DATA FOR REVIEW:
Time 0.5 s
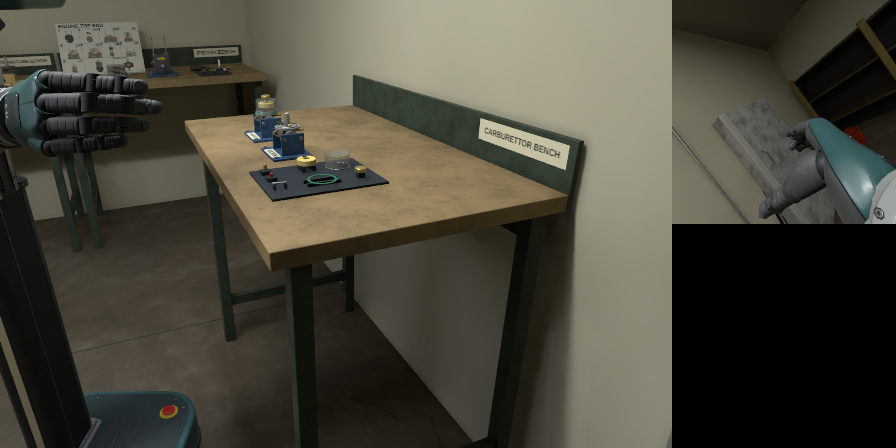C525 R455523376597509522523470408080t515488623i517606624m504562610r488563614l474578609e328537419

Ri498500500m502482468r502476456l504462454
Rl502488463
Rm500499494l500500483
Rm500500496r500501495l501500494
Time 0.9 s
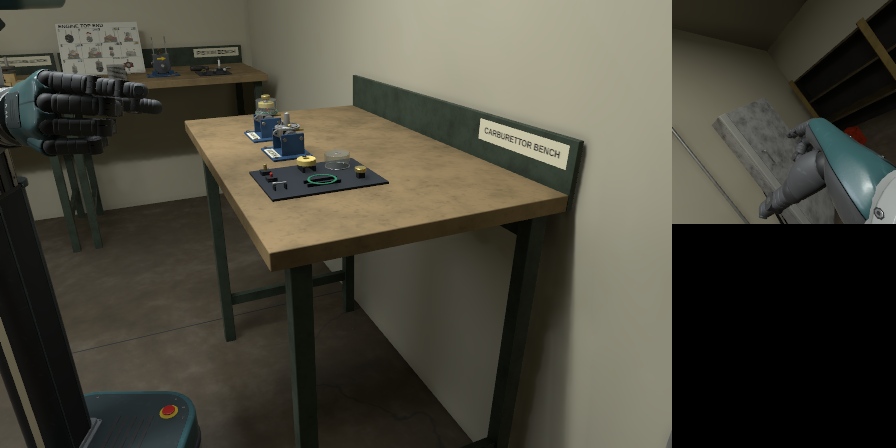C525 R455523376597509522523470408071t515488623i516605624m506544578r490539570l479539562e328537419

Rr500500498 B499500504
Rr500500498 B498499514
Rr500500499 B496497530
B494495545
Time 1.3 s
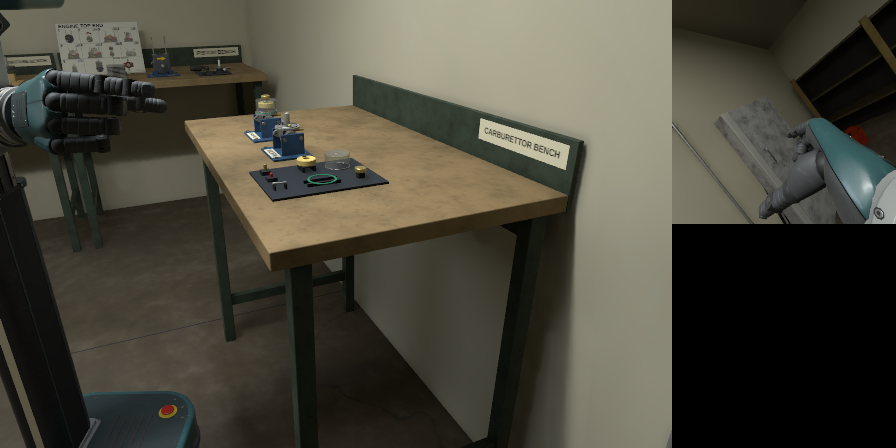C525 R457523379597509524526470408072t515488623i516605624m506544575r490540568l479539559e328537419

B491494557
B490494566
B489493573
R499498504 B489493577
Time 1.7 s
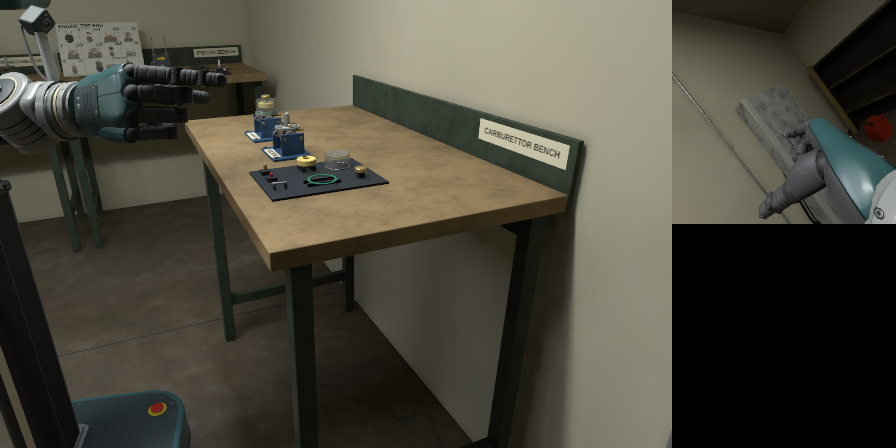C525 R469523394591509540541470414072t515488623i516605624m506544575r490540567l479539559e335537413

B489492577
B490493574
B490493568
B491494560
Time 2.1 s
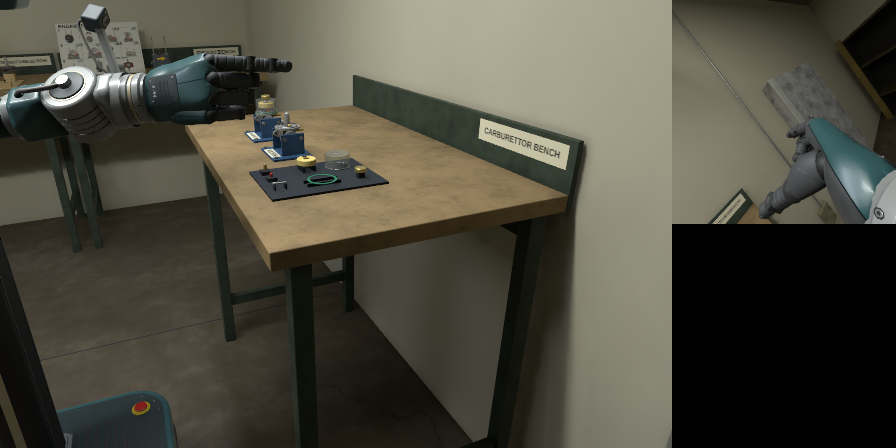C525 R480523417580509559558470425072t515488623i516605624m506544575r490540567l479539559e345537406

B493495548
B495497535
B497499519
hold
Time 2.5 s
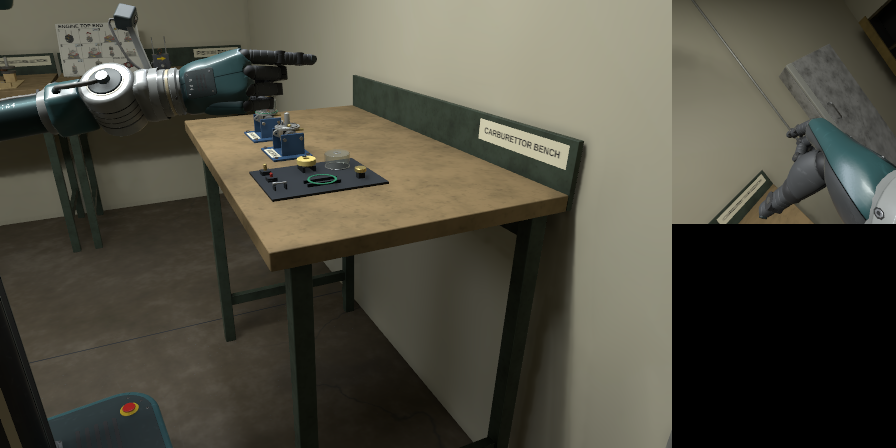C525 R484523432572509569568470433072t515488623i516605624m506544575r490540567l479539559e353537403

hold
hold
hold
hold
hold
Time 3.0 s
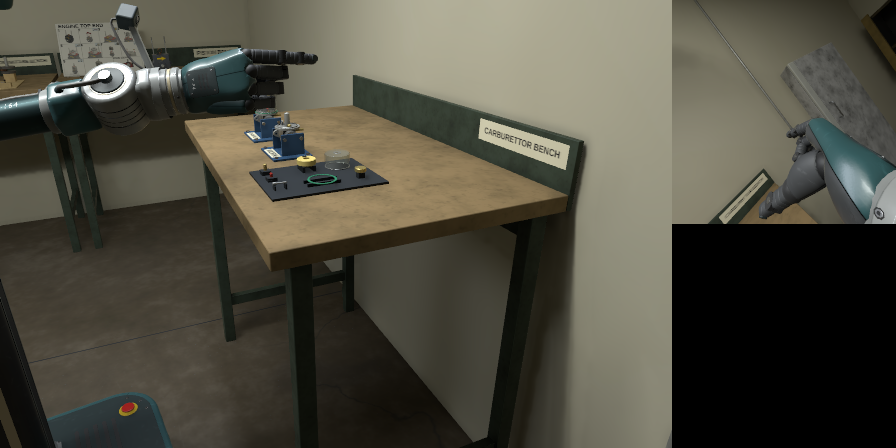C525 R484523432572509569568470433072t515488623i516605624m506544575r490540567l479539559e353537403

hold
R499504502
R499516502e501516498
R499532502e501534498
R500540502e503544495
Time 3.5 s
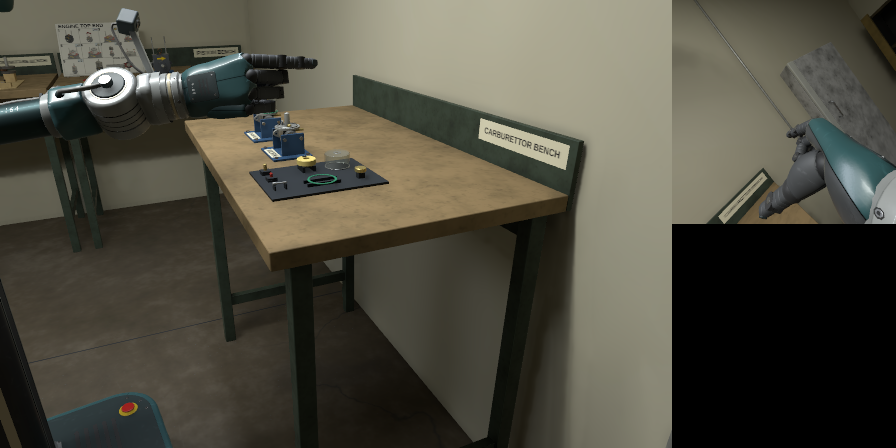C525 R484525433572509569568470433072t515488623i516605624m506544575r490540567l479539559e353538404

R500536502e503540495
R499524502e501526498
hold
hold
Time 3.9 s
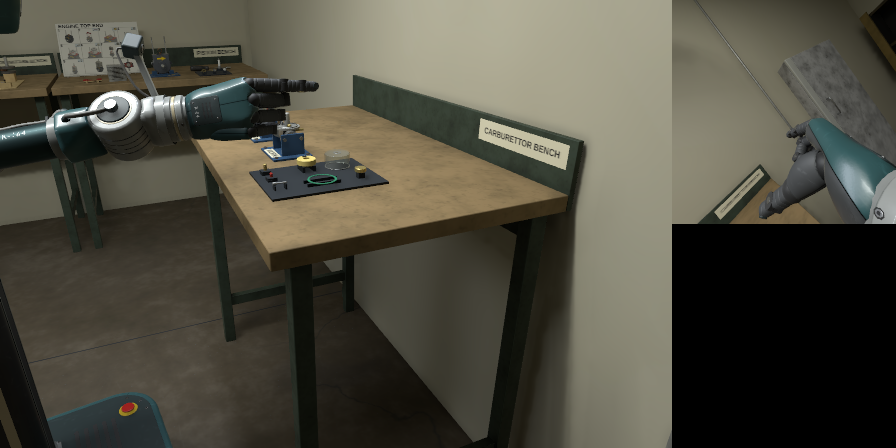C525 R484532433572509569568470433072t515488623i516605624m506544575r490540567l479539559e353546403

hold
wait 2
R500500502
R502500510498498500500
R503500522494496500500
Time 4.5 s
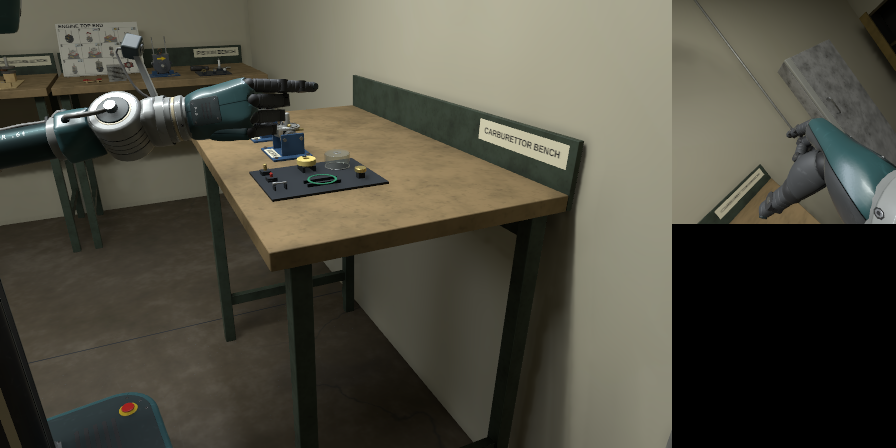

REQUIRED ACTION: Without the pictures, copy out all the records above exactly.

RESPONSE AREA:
Time 0.5 s
C525 R455523376597509522523470408080t515488623i517606624m504562610r488563614l474578609e328537419

Ri498500500m502482468r502476456l504462454
Rl502488463
Rm500499494l500500483
Rm500500496r500501495l501500494
Time 0.9 s
C525 R455523376597509522523470408071t515488623i516605624m506544578r490539570l479539562e328537419

Rr500500498 B499500504
Rr500500498 B498499514
Rr500500499 B496497530
B494495545
Time 1.3 s
C525 R457523379597509524526470408072t515488623i516605624m506544575r490540568l479539559e328537419

B491494557
B490494566
B489493573
R499498504 B489493577
Time 1.7 s
C525 R469523394591509540541470414072t515488623i516605624m506544575r490540567l479539559e335537413

B489492577
B490493574
B490493568
B491494560
Time 2.1 s
C525 R480523417580509559558470425072t515488623i516605624m506544575r490540567l479539559e345537406

B493495548
B495497535
B497499519
hold
Time 2.5 s
C525 R484523432572509569568470433072t515488623i516605624m506544575r490540567l479539559e353537403

hold
hold
hold
hold
hold
Time 3.0 s
C525 R484523432572509569568470433072t515488623i516605624m506544575r490540567l479539559e353537403

hold
R499504502
R499516502e501516498
R499532502e501534498
R500540502e503544495
Time 3.5 s
C525 R484525433572509569568470433072t515488623i516605624m506544575r490540567l479539559e353538404

R500536502e503540495
R499524502e501526498
hold
hold
Time 3.9 s
C525 R484532433572509569568470433072t515488623i516605624m506544575r490540567l479539559e353546403

hold
wait 2
R500500502
R502500510498498500500
R503500522494496500500
Time 4.5 s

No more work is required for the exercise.